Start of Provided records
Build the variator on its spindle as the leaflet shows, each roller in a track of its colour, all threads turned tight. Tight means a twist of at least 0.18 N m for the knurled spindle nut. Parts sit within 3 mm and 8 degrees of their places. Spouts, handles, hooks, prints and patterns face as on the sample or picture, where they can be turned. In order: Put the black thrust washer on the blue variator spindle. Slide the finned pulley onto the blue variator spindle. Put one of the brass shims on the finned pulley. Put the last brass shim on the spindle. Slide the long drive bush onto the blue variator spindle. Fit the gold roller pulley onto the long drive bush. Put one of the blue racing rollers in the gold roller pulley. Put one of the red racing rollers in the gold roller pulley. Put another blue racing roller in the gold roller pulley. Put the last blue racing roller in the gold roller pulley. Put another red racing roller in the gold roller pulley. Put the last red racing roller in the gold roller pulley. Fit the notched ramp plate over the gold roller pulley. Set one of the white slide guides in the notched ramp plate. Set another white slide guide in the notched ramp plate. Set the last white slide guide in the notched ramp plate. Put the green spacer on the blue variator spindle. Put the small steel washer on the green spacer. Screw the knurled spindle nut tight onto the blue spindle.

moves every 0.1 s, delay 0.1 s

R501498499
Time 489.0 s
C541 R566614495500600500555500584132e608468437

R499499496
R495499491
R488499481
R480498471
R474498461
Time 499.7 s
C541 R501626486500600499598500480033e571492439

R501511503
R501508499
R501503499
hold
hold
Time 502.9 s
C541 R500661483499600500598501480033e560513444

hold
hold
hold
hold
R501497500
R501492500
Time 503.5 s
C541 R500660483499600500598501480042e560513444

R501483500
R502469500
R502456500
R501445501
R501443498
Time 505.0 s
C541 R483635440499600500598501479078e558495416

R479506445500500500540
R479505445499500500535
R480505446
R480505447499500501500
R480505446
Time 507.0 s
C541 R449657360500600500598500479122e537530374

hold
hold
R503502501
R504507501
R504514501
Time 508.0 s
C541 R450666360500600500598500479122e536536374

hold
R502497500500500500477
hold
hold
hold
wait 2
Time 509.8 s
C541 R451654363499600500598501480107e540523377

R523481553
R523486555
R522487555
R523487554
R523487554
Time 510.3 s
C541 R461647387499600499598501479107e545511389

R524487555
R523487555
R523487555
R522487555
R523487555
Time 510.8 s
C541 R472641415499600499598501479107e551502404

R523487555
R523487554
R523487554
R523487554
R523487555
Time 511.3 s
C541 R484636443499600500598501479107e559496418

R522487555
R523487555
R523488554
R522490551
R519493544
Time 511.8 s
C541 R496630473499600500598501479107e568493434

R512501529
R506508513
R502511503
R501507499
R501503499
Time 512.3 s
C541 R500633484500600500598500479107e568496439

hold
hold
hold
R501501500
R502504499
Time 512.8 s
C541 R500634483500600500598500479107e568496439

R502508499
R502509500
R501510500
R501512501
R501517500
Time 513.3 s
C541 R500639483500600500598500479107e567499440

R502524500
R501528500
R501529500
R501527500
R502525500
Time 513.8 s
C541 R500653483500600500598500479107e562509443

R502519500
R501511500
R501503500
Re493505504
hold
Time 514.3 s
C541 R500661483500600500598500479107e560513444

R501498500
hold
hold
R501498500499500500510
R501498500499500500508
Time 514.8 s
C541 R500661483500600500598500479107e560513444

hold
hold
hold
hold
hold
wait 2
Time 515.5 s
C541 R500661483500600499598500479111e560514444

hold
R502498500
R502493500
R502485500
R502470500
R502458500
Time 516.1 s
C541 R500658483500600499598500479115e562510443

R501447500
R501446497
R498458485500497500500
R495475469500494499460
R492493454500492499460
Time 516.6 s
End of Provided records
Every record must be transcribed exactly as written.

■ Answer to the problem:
Build the variator on its spindle as the leaflet shows, each roller in a track of its colour, all threads turned tight. Tight means a twist of at least 0.18 N m for the knurled spindle nut. Parts sit within 3 mm and 8 degrees of their places. Spouts, handles, hooks, prints and patterns face as on the sample or picture, where they can be turned. In order: Put the black thrust washer on the blue variator spindle. Slide the finned pulley onto the blue variator spindle. Put one of the brass shims on the finned pulley. Put the last brass shim on the spindle. Slide the long drive bush onto the blue variator spindle. Fit the gold roller pulley onto the long drive bush. Put one of the blue racing rollers in the gold roller pulley. Put one of the red racing rollers in the gold roller pulley. Put another blue racing roller in the gold roller pulley. Put the last blue racing roller in the gold roller pulley. Put another red racing roller in the gold roller pulley. Put the last red racing roller in the gold roller pulley. Fit the notched ramp plate over the gold roller pulley. Set one of the white slide guides in the notched ramp plate. Set another white slide guide in the notched ramp plate. Set the last white slide guide in the notched ramp plate. Put the green spacer on the blue variator spindle. Put the small steel washer on the green spacer. Screw the knurled spindle nut tight onto the blue spindle.

moves every 0.1 s, delay 0.1 s

R501498499
Time 489.0 s
C541 R566614495500600500555500584132e608468437

R499499496
R495499491
R488499481
R480498471
R474498461
Time 499.7 s
C541 R501626486500600499598500480033e571492439

R501511503
R501508499
R501503499
hold
hold
Time 502.9 s
C541 R500661483499600500598501480033e560513444

hold
hold
hold
hold
R501497500
R501492500
Time 503.5 s
C541 R500660483499600500598501480042e560513444

R501483500
R502469500
R502456500
R501445501
R501443498
Time 505.0 s
C541 R483635440499600500598501479078e558495416

R479506445500500500540
R479505445499500500535
R480505446
R480505447499500501500
R480505446
Time 507.0 s
C541 R449657360500600500598500479122e537530374

hold
hold
R503502501
R504507501
R504514501
Time 508.0 s
C541 R450666360500600500598500479122e536536374

hold
R502497500500500500477
hold
hold
hold
wait 2
Time 509.8 s
C541 R451654363499600500598501480107e540523377

R523481553
R523486555
R522487555
R523487554
R523487554
Time 510.3 s
C541 R461647387499600499598501479107e545511389

R524487555
R523487555
R523487555
R522487555
R523487555
Time 510.8 s
C541 R472641415499600499598501479107e551502404

R523487555
R523487554
R523487554
R523487554
R523487555
Time 511.3 s
C541 R484636443499600500598501479107e559496418

R522487555
R523487555
R523488554
R522490551
R519493544
Time 511.8 s
C541 R496630473499600500598501479107e568493434

R512501529
R506508513
R502511503
R501507499
R501503499
Time 512.3 s
C541 R500633484500600500598500479107e568496439

hold
hold
hold
R501501500
R502504499
Time 512.8 s
C541 R500634483500600500598500479107e568496439

R502508499
R502509500
R501510500
R501512501
R501517500
Time 513.3 s
C541 R500639483500600500598500479107e567499440

R502524500
R501528500
R501529500
R501527500
R502525500
Time 513.8 s
C541 R500653483500600500598500479107e562509443

R502519500
R501511500
R501503500
Re493505504
hold
Time 514.3 s
C541 R500661483500600500598500479107e560513444

R501498500
hold
hold
R501498500499500500510
R501498500499500500508
Time 514.8 s
C541 R500661483500600500598500479107e560513444

hold
hold
hold
hold
hold
wait 2
Time 515.5 s
C541 R500661483500600499598500479111e560514444

hold
R502498500
R502493500
R502485500
R502470500
R502458500
Time 516.1 s
C541 R500658483500600499598500479115e562510443

R501447500
R501446497
R498458485500497500500
R495475469500494499460
R492493454500492499460
Time 516.6 s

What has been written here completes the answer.